To get a pre-condition for the entire program, we just need to apply our weakest pre-condition formulas from last time to get $2 * 0 = 0 * (0 - 1) \andop 0 \leq n$, which is equivalent to $0 \leq n$. Therefore, we can conclude the program has the correct behaviour and indeed will compute the sum of the first $n$ numbers when $n$ is initially greater than or equal to $0$.

Constraints

Even in this simple case, verifying program’s with loops can become surprisingly challenging! In fact, the construction of a loop invariant is undecidable problem, i.e. it cannot be automated and there is no set method for constructing a loop invariant that will always work. You will see more about undecidable problems in the next section of the unit.

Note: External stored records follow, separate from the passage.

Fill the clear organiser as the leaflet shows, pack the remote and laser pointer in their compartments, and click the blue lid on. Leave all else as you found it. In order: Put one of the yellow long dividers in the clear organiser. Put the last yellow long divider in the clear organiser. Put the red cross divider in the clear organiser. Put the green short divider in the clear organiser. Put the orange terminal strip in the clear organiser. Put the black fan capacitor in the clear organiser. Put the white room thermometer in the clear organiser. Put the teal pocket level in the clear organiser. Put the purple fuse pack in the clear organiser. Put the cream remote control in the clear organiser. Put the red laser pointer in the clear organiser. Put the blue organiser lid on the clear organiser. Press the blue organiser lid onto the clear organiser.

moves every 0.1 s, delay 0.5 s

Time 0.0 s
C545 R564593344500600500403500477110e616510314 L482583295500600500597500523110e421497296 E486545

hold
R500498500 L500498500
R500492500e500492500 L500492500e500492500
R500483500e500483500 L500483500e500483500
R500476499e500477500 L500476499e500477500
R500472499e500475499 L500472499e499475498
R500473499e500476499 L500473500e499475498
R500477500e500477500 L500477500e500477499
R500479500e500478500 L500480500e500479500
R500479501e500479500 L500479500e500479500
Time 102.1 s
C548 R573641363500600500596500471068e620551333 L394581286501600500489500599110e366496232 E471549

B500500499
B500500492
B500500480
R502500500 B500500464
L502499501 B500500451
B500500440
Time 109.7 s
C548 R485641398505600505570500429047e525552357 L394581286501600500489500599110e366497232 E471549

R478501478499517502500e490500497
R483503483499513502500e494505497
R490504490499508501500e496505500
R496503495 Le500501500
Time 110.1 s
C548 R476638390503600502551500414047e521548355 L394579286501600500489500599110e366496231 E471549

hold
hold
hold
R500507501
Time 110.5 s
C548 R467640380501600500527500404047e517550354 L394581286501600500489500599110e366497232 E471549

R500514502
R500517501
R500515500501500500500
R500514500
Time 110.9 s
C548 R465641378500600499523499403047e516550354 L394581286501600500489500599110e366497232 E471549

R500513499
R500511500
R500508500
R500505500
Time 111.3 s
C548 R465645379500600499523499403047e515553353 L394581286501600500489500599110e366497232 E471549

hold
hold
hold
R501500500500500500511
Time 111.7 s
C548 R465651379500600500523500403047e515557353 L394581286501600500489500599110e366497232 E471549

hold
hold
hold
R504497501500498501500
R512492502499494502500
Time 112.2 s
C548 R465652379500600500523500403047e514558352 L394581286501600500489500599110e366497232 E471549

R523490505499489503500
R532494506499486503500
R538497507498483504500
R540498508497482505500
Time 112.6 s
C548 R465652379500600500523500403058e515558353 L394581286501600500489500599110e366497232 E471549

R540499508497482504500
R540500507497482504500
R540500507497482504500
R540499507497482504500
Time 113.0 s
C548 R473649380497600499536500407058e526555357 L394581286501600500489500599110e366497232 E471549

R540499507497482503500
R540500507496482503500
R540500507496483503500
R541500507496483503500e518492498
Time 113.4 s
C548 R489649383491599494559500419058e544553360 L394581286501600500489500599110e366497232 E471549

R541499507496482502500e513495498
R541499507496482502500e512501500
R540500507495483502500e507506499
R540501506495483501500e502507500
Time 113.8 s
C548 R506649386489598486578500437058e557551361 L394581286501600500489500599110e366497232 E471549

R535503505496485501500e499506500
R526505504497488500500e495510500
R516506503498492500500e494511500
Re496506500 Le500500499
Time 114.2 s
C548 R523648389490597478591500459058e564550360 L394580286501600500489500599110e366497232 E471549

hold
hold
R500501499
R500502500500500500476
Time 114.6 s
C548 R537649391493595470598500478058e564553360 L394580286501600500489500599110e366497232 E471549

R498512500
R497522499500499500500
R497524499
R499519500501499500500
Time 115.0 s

Typically, identifying a loop invariant involves some insight into the behaviour of the program - you need to consider how you expect the program to behave. That said, we can characterise the of a loop invariant in the form of logical constraints.

To ensure that \(\{ P \}\ \mathsf{while}\ e\ \mathsf{do}\ S\ \{ Q \}\) holds, we need some invariant \(I\) such that:

• \(P \Rightarrow I\); that is, it is true prior to the execution of the loop.

• \(\mathsf{SPC}(S,\, I \andop e) \Rightarrow I\); that is, if it holds at the start of the loop and the branch condition is true, then it will holds after execution of the loop.

• \(I \andop {!e} \Rightarrow Q\); that is, if the loop has terminated and the invariant is still true, then the desired post-condition is also true.

So, for our earlier example:

\[\begin{array}{l} \{ n \geq 0 \andop sum = 0 \andop i = 0 \} \\ \mathsf{while}\ i < n\ \mathsf{do} \\ \quad sum \leftarrow sum + i;\; \\ \quad i \leftarrow i + 1 \\ \{ 2 * sum = n * (n - 1) \} \end{array}\]

We need to find some $I$ such that:

• \(n \geq 0 \andop sum = 0 \andop i = 0 \Rightarrow I\).
• \(\mathsf{SPC}(sum \leftarrow sum + i;\; i \leftarrow i + 1,\, I \andop i < n) \Rightarrow I\).
• \(I \andop i \geq n \Rightarrow 2 * sum = n * (n - 1)\).

And we can see that $2 * sum = i * (i - 1) \andop i \leq n$ satisfies these constraints.